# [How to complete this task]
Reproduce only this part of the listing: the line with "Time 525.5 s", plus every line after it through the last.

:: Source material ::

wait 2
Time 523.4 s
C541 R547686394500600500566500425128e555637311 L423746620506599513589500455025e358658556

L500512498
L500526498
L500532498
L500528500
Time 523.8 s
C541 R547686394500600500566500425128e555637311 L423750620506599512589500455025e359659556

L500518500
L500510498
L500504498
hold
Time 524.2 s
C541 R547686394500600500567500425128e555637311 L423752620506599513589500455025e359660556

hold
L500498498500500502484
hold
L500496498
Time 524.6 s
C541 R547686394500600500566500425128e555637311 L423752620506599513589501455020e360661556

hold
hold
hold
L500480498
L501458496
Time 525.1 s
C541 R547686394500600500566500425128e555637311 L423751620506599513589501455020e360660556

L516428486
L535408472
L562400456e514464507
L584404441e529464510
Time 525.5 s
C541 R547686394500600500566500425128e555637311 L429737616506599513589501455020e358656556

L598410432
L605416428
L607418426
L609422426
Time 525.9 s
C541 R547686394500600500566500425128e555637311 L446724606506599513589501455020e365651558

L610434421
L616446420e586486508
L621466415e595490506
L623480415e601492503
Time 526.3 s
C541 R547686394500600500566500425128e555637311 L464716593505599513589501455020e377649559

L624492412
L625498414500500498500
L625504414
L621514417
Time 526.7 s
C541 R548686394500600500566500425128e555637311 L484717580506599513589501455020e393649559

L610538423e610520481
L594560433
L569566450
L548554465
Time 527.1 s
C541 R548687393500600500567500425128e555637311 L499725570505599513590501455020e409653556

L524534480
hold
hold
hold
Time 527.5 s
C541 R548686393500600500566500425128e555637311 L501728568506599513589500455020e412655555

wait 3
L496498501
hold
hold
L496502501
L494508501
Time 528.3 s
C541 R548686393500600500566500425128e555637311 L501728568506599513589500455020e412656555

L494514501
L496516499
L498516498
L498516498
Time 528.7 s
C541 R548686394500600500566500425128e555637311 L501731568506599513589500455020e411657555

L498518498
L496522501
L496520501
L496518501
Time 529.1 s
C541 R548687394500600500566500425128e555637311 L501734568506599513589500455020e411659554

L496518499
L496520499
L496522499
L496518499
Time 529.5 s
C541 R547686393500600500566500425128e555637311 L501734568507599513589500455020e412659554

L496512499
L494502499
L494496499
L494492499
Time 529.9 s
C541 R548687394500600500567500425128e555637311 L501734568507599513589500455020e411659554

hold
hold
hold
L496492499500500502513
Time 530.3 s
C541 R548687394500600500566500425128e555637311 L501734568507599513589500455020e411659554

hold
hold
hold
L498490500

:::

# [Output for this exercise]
Time 525.5 s
C541 R547686394500600500566500425128e555637311 L429737616506599513589501455020e358656556

L598410432
L605416428
L607418426
L609422426
Time 525.9 s
C541 R547686394500600500566500425128e555637311 L446724606506599513589501455020e365651558

L610434421
L616446420e586486508
L621466415e595490506
L623480415e601492503
Time 526.3 s
C541 R547686394500600500566500425128e555637311 L464716593505599513589501455020e377649559

L624492412
L625498414500500498500
L625504414
L621514417
Time 526.7 s
C541 R548686394500600500566500425128e555637311 L484717580506599513589501455020e393649559

L610538423e610520481
L594560433
L569566450
L548554465
Time 527.1 s
C541 R548687393500600500567500425128e555637311 L499725570505599513590501455020e409653556

L524534480
hold
hold
hold
Time 527.5 s
C541 R548686393500600500566500425128e555637311 L501728568506599513589500455020e412655555

wait 3
L496498501
hold
hold
L496502501
L494508501
Time 528.3 s
C541 R548686393500600500566500425128e555637311 L501728568506599513589500455020e412656555

L494514501
L496516499
L498516498
L498516498
Time 528.7 s
C541 R548686394500600500566500425128e555637311 L501731568506599513589500455020e411657555

L498518498
L496522501
L496520501
L496518501
Time 529.1 s
C541 R548687394500600500566500425128e555637311 L501734568506599513589500455020e411659554

L496518499
L496520499
L496522499
L496518499
Time 529.5 s
C541 R547686393500600500566500425128e555637311 L501734568507599513589500455020e412659554

L496512499
L494502499
L494496499
L494492499
Time 529.9 s
C541 R548687394500600500567500425128e555637311 L501734568507599513589500455020e411659554

hold
hold
hold
L496492499500500502513
Time 530.3 s
C541 R548687394500600500566500425128e555637311 L501734568507599513589500455020e411659554

hold
hold
hold
L498490500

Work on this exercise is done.